Vernon was born 8 March 1912 to parents George Gallup (1875–1954) and Clara Thompson (1886–1918). He spent most of his childhood on the farm southeast of town, except for six years, when his family moved into Lyons following the death of his mother in 1918. He graduated from Lyons High School in 1930 and then farmed for 43 years. He received numerous soil conservation awards for his farming. In 1977, Vernon and Madeline sold their farm and moved into a new home in Lyons. They were members of the United Methodist Church where Vernon had been a member since 1925. He held many offices in the church, served on the Viles School Board, and served on the Lyons Cemetery Board.

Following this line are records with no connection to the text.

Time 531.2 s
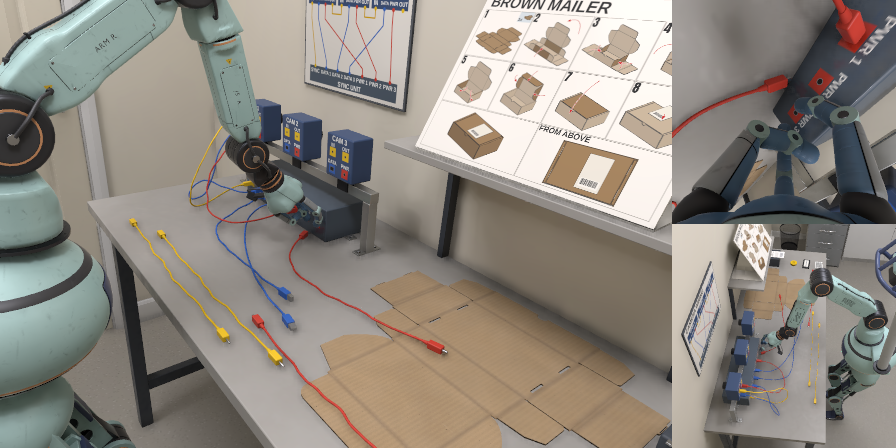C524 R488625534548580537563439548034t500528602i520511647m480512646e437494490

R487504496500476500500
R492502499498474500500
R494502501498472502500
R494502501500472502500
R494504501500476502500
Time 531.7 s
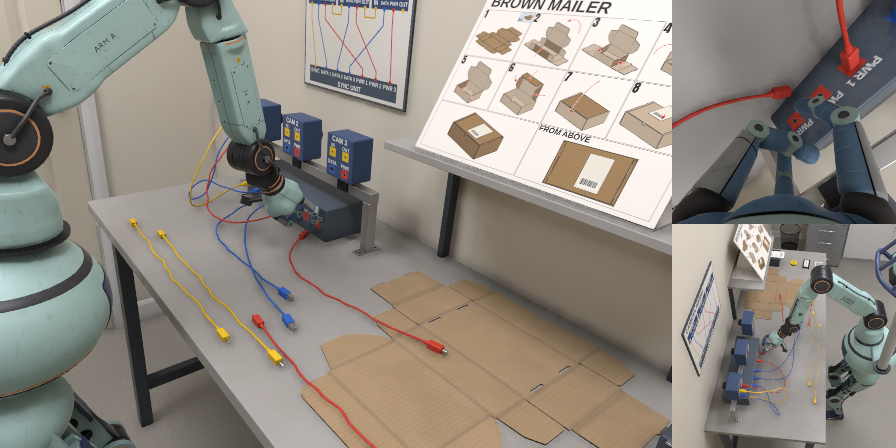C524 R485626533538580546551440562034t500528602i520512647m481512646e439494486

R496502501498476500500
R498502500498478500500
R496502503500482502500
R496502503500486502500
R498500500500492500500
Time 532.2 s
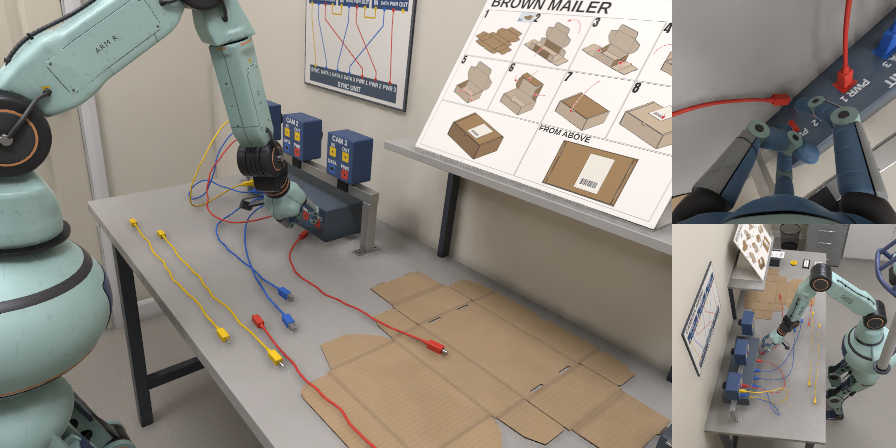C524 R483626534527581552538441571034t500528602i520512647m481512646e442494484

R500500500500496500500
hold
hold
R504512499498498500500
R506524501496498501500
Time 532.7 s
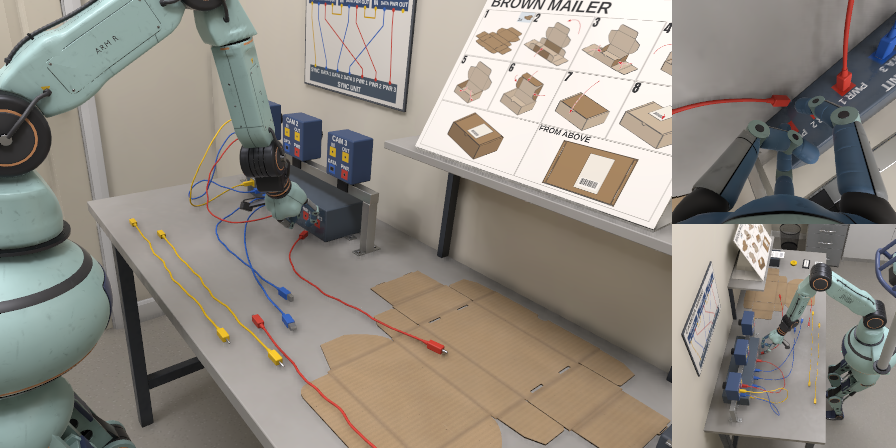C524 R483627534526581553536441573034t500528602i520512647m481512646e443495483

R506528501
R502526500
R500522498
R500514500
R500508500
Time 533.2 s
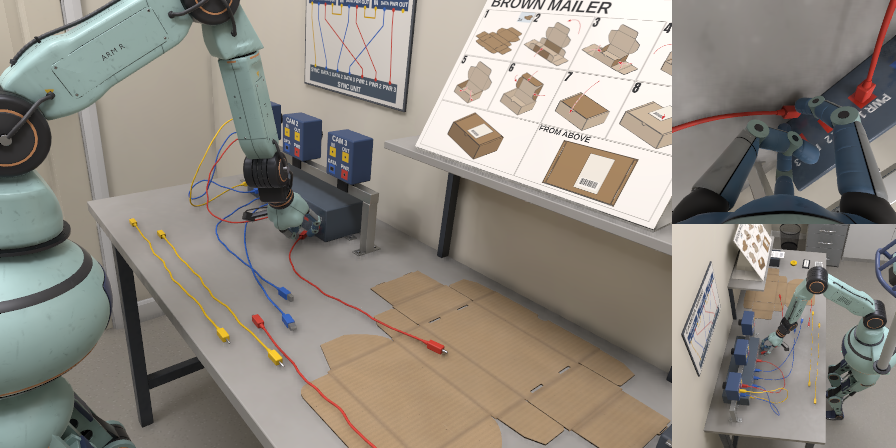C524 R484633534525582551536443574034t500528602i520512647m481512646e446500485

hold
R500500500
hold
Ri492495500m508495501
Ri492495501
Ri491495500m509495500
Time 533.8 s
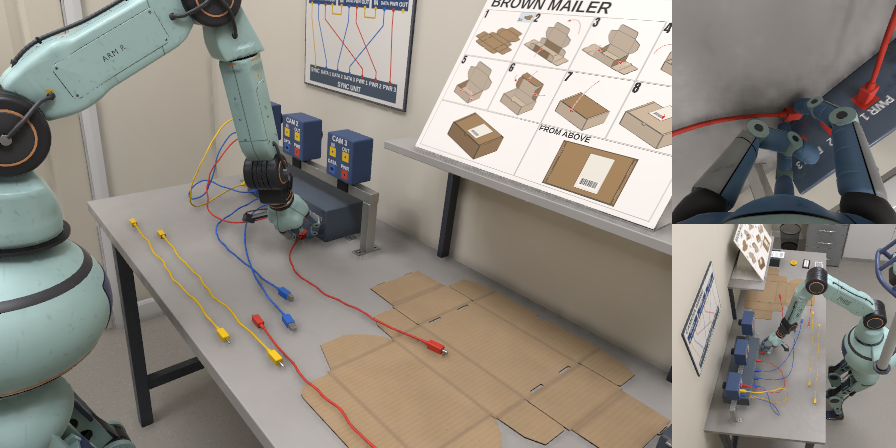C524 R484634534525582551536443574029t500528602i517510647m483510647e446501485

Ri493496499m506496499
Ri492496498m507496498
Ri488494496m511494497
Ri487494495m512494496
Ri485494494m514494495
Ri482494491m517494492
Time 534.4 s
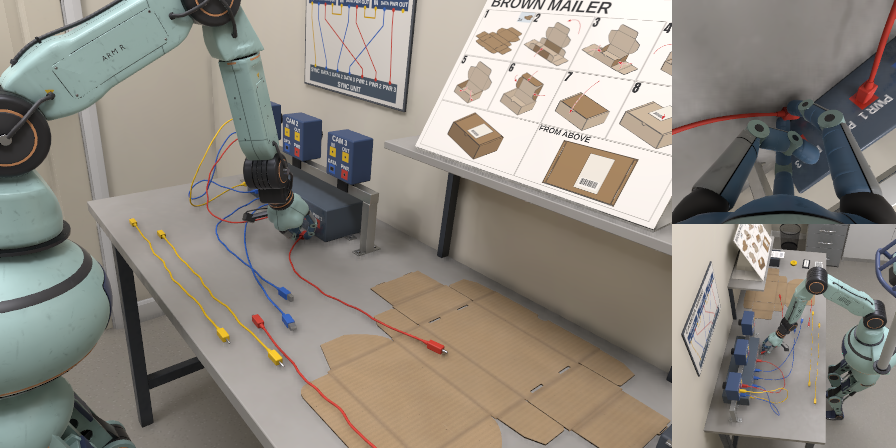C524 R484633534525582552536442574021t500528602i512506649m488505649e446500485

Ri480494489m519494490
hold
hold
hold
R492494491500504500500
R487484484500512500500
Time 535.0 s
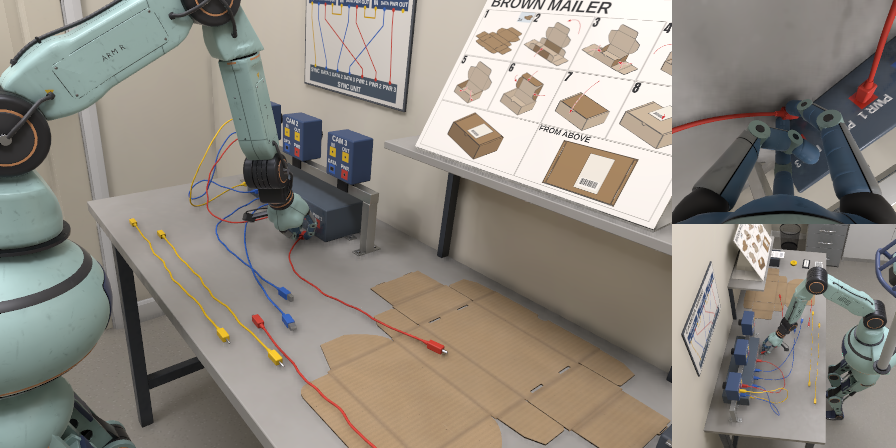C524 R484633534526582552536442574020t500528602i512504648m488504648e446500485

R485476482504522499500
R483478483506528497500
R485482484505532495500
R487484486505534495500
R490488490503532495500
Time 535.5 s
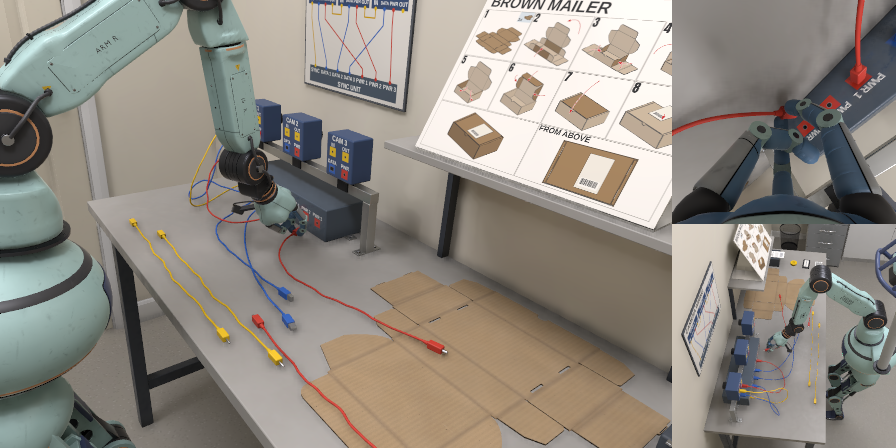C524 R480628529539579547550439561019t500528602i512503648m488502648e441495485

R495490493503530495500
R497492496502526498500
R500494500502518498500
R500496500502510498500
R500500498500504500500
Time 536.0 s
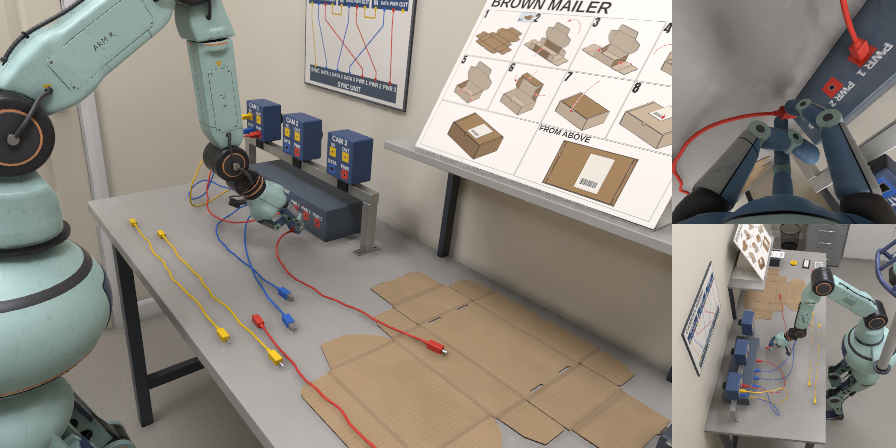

Madeline died on 1 May 1999, and Vernon on 3 December 2006; they were buried in Lyons cemetery. They were survived by two daughters, five grandchildren, 10 great-grandchildren and three great-great-grandchildren.

     i. Mary Jane Gallup (1937–2015) was born in Lyons, Nebraska, on 5 May 1937. She grew up at the family farm near Lyons and attended Lyons Public School graduating in 1955. She attended Nebraska State Teachers College in Wayne, Nebraska and graduated in 1959 with a degree in elementary education.

Mary Jane married Kosoma K Skaggs (1931–2004) on August 26, 1960. He was the son of Elmer Alonza Scaggs (1897–1979) and Clara Elsie Beams (1896–1980). They moved to Lamar, Prowers County, Colorado, where they lived throughout their married lives. Mary Jane taught in the Lamar Colorado Public Schools systems for many years as an elementary teacher and then later as a substitute teacher.

Kosoma died on 1 February 2004, and Mary Jane lived in Lamar for another eleven years. She died on 31 August 2015 at the Lexington Medical Center in Lexington, South Carolina after a short illness. She was buried near her husband in Fairmount Cemetery in Lamar.

They were survived by her sister, a son and a daughter, five grandchildren, and three great-grandchildren

     3. Banner S Randerson (1890–1918) was born either on 25 February 1890, according to his World War I draft card. He grew up in Rockford and married Gertrude Stuart Blakesby (1891–1930) on 26 October 1915. Gertrude's parents were Joseph Havens Blakesley (1858–1929) and Anna Rebecca Stuart (1866–1940) and she was born on 21 July 1891 in Rockford.

Banner died unexpectedly at the age of 28 on 18 October 1918, not long after the birth of his son, Joseph, and Gertrude soon remarried. She and her new husband Clifford Dwight "Dick" Miller (1901–1972) had a son they named Henry Joseph before Gertrude's death on 7 July 1930. Dick remarried, and he and his new wife raised Joseph Randerson and Henry Joseph Miller along with their own children.

     a. Joseph Stuart Randerson (1917–1999) was born 22 May 1917 and was raised in Rockford by his step-parents. He enlisted in the U.S. Army on 20 June 1941 and was married in Chicago on 6 September 1941. He and his family lived in Highland Park, Lake County, Illinois.

Joe died on 1 December 1999 in Los Gatos, Santa Clara, California. As near as I can tell, he was survived by his wife and daughter.